Coming to Terms with My Dark Clouds

Last year I wrote an Op-Ed titled "The Dark Clouds Above," which you can read here. This is going to be kind of similar to that piece, so bare with me.

When I was 14, I was diagnosed with depression and anxiety. I was taken to an out-patient rehab center after an incident happened that caused me to go to the hospital. There, a psychiatrist sat me down and told me that what I was feeling was very common, just a few dark clouds, and threw some Zoloft my way. I took one pill a day for a month and didn't feel anything change- still mundane and unhappy. I wasn't expecting the medication to change me forever, but just help me with the days that were too much to bare on my own, which it didn't. So, long story short, I stopped taking it after that month per my mothers orders (she didn't believe in medication as a scapegoat from real life were her words). 

I've been flirting with mental illness ever since I was a young teen, and sometimes it's disheartening to think that I'm 21 years old and still have the same crippling clouds that I had years before.

Below, you'll see a list of things that make me anxious:
1. Everything

I get nervous showing up to events that I am supposed to feel welcomed, but don't. I get nervous when I walk up to a group of people and they stop talking- they were definitely talking about me, right? I overanalyze every single interaction I have, thinking about something I could've said differently. 

Here's the thing. People don't understand how to be friends with someone who has mental illness unless they have taken a dip in the depression pool themselves. Some of my friends think they know how to handle me when I can't pull myself together long enough to be out that night, or when I say I'm going to something and I don't show, or even when I ostracize myself from people I am close to. The unfortunate truth is that they don't. This isn't their faults, some people have never had to run from the rain that the dark clouds bring. 

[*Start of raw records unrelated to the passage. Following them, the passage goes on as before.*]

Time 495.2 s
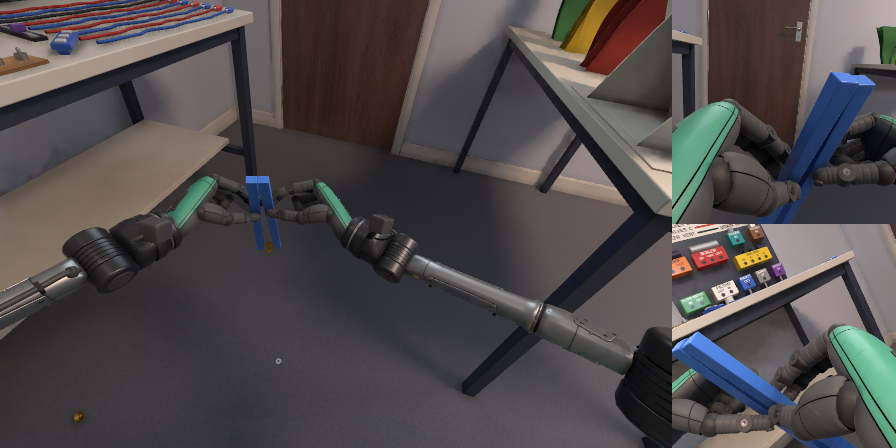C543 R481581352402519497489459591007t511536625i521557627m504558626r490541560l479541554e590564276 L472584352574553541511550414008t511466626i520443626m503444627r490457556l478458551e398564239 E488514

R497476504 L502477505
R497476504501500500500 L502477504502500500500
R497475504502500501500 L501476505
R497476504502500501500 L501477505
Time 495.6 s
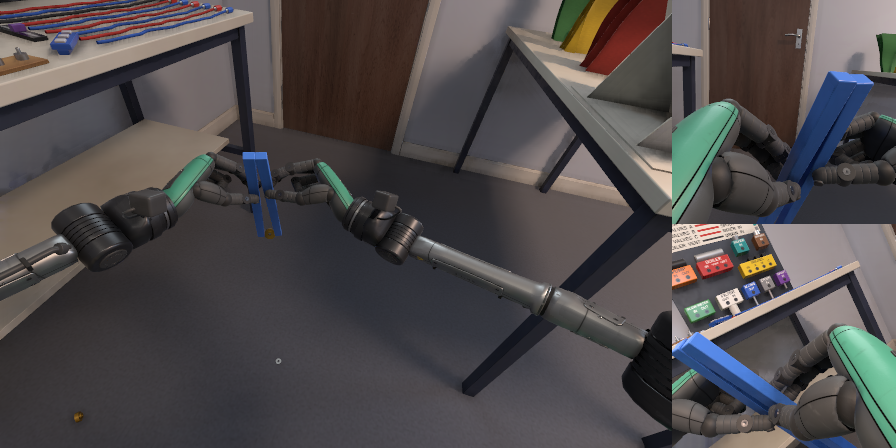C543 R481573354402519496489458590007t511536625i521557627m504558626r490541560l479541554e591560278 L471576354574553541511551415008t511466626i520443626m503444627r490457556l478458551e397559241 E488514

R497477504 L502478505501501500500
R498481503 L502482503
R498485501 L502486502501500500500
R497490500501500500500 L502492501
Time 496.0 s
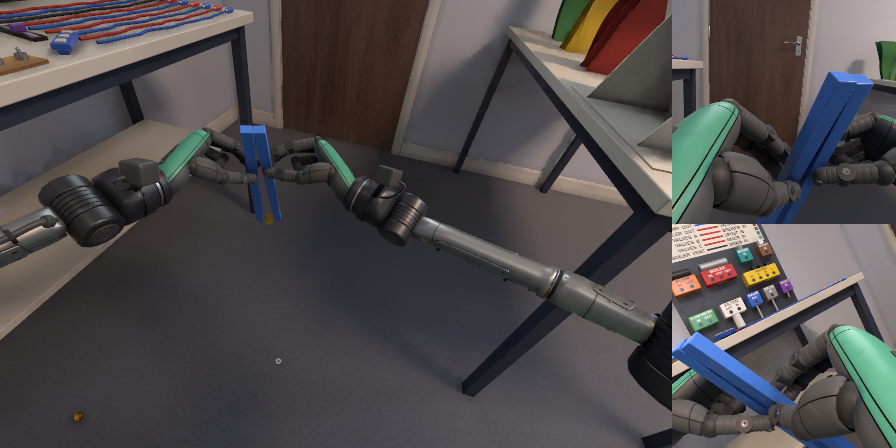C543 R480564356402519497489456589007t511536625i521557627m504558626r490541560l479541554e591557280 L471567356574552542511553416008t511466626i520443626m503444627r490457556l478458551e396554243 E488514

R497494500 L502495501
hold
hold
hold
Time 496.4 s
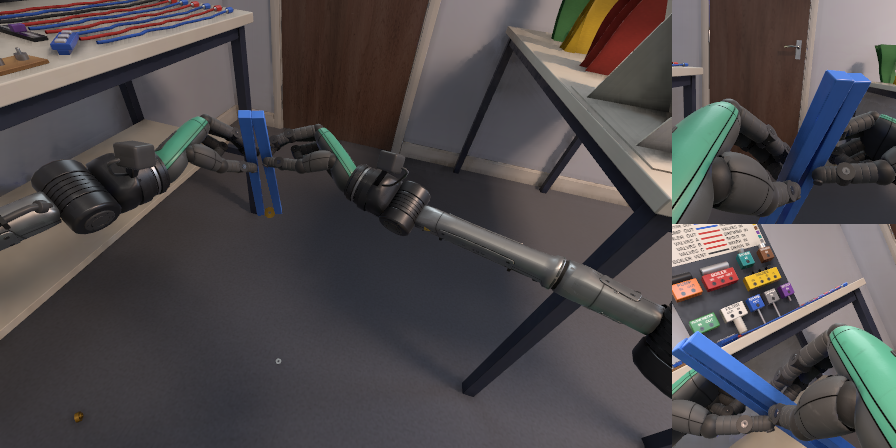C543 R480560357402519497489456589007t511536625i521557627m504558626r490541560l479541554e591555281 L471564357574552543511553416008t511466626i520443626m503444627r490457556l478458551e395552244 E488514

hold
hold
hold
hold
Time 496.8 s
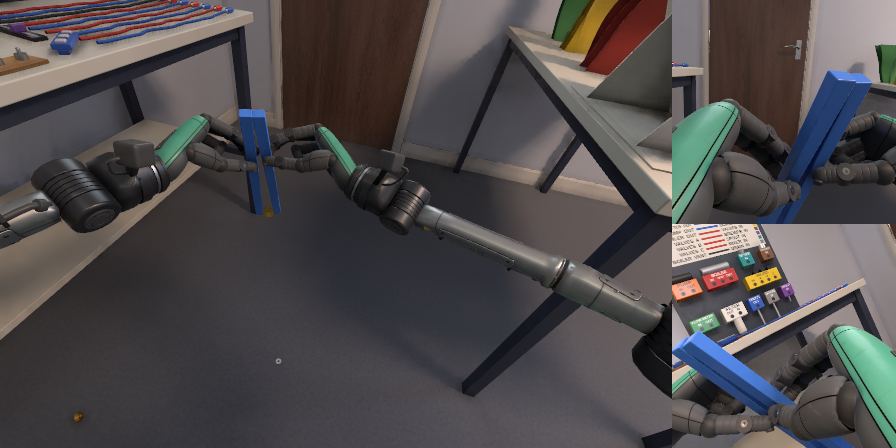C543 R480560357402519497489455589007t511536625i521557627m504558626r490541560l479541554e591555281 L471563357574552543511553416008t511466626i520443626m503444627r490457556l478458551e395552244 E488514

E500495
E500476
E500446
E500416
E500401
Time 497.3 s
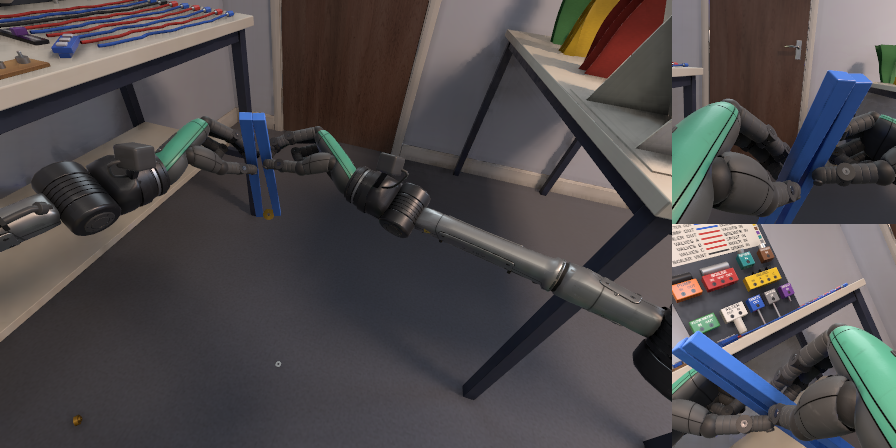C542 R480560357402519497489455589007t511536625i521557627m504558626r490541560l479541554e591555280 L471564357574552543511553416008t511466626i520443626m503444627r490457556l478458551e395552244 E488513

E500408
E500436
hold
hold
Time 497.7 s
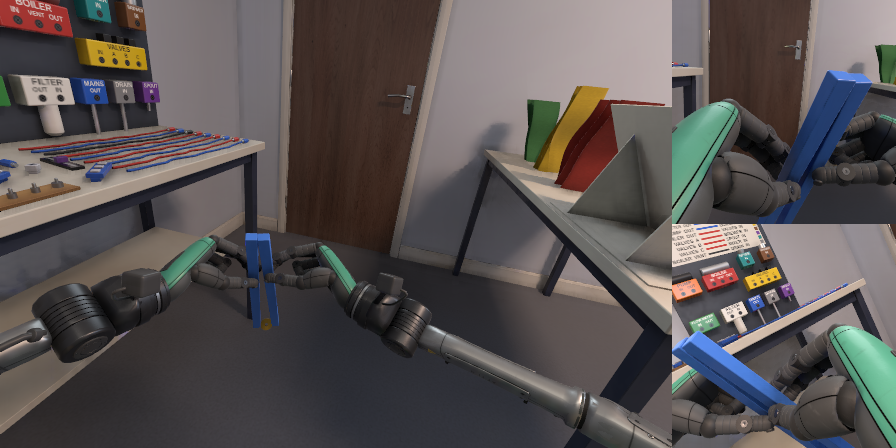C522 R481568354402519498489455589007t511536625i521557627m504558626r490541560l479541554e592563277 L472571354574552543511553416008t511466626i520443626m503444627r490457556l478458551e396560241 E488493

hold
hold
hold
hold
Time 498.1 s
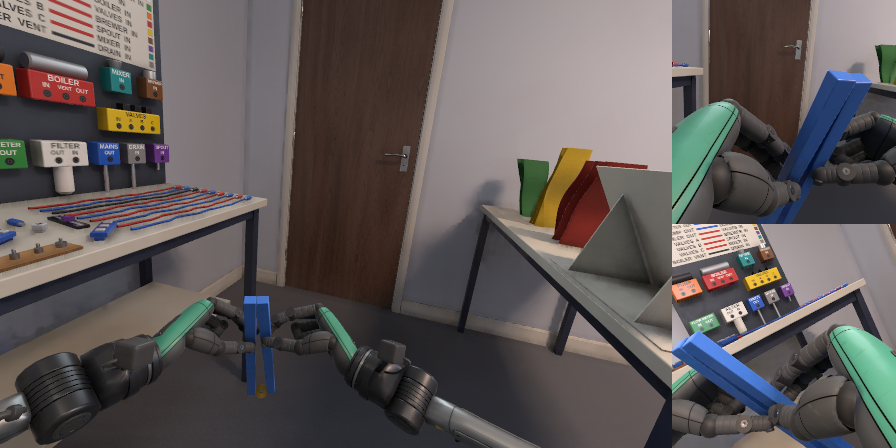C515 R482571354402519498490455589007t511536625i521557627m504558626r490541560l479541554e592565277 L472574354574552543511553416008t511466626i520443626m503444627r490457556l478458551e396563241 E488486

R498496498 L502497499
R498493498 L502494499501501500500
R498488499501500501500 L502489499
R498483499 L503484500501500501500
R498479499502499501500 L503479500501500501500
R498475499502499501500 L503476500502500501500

About four or five weeks ago, I dealt with something that I never had before. After extensive research and self-diagnosis courtesy of Google, I chalked up my sensations to derealization. I had been feeling generally out of it, and the best way to describe said sensation is when you're too high to even form complete sentences, you're paranoid, waiting to come down and live your life normally again. Unfortunately for me- I was not high, I could not just "come down" like I wanted to and it was the most terrifying experience I have ever dealt with.

This went on for two weeks straight. I texted some of my friends that I thought could relate with me, and they did. Two people in particular (you know who you are) helped me more than I could ever thank them for. They never gave up on me when I would endlessly text them with questions and feelings of disdain, and they held the umbrella over my head when it was pouring.

The day after I started feeling hazy, I mustered up every single ounce of courage I had and headed to my universities counseling center. I saw a graduate student, as every person during walk-in hours does, and explained my feelings. We went through the whole formality questions- yes, I have been diagnosed with mental illness. Yes, I had dealt with divorced parents. Yes, I had suicidal thoughts at one point in my life but no, not in the past few years. You get the gist. I tried to explain what I was feeling all while dealing with the feelings at that very moment, which was very challenging. I told him what I thought was going on and he said, "Yep, you're pretty much right." That was sort of comforting, I guess. At least I knew what was wrong with my clouded brain. 

What happened next still has my blood boiling. I don't even want to get into the specifics of it, so I won't. Basically, I saw a psychiatrist through my school and after telling him about my whole upbringing and rehashing memories I truly did not want to, he told me that what I was feeling wasn't actually what myself and the graduate student thought it was, and that it was due to me smoking. Don't worry, he still put me on medication! I believe his exact words were, "I don't think you're really that anxious, so I'm going to start you on 2.5 mg of Lexapro and go up to 5 mg after a week." Not only did this "professional" completely invalidate my feelings, but he made sure that he kicked me while I was down too - telling me that everything I've went through since I was younger was simply not traumatic enough for me to experience derealization, so that must not be it. 

This leads me to a very important point I need you, the reader, to understand. Your feelings are valid. You know yourself better than anyone else does. No one should have the power of making you feel like you're making up your clouds. Whether it be a relationship, a friendship, or any other type of ship- no one can tell you that they didn't hurt your feelings.

I have lost friends over my mental health. I have lost partners over my mental health. I have lost grades, accomplishments and personal growth over my mental health. Don't get me wrong, some days are great. Some weeks, I can wake up every day with a smile on my face and continue on with my days. Those weeks I can build my relationships back up to where I want and need them to be. Then there's the periods of time where I can't bare to wash my hair for a week straight, or I am too anxious to walk on campus. But, something I've learned from dealing with my clouds is this: Your true friends will always shine through when you need them to. Your value in people's lives will be very clear. Hold on to those people as tightly as you can, because they will be the ones to hold an umbrella over your head when it rains. 

I am still learning how to practice self-love and self-care. When things get cloudy, I am the first one to admit that I hide under my own bed until it stops thundering. But lately, I've embraced the rain. I am growing, learning and accepting. I am learning to look on the bright side of things, because even though it's raining, there's always going to be sun.